Medical Definition of Tularemia

  • Medical Author:
    William C. Shiel Jr., MD, FACP, FACR

    Dr. Shiel received a Bachelor of Science degree with honors from the University of Notre Dame. There he was involved in research in radiation biology and received the Huisking Scholarship. After graduating from St. Louis University School of Medicine, he completed his Internal Medicine residency and Rheumatology fellowship at the University of California, Irvine. He is board-certified in Internal Medicine and Rheumatology.

Reviewed on 12/11/2018

Tularemia: A bacterial disease that is caused by infection with the bacterium Francisella tularensis, which lives in wild and domestic animals, most often rabbits, and can be transmitted to humans via contact with animal tissues, fleas, deerflies, or ticks. Hunters and other people who spend much time outdoors may be exposed by direct contact with an infected animal or carcass or by the bite of an infected flea or tick. Symptoms appear 2 to 10 days after exposure.
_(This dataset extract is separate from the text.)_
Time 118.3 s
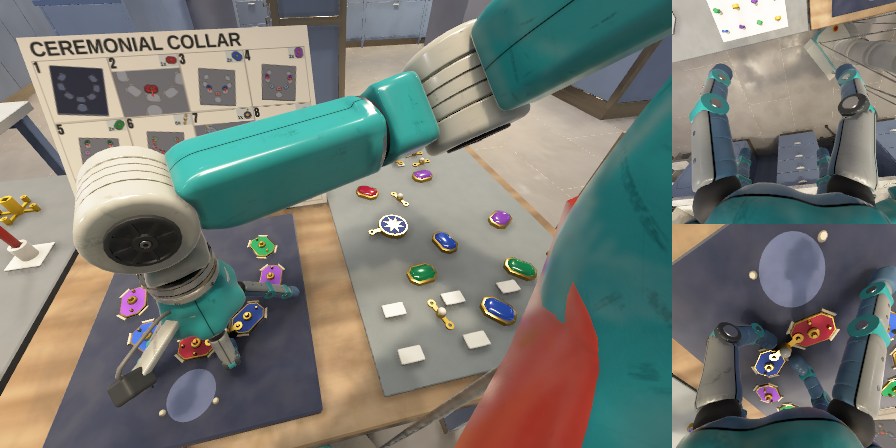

Most often there is a red spot on the skin that enlarges and ulcerates, together with enlarged lymph nodes (swollen glands) in the armpit or groin. Ingestion of the organism may produce a throat infection, intestinal pain, diarrhea, and vomiting. Inhalation of the organism may produce a fever or a pneumonia-like illness. Treatment involves use of antibiotics. Rubber or latex gloves should be worn when skinning or handling animals, especially rabbits. Wild rabbit and rodent meat should be cooked thoroughly before being eaten. One should try to avoid bites of deerflies and ticks and avoid drinking, bathing, swimming, and working in untreated water. Also known as rabbit fever and deerfly fever.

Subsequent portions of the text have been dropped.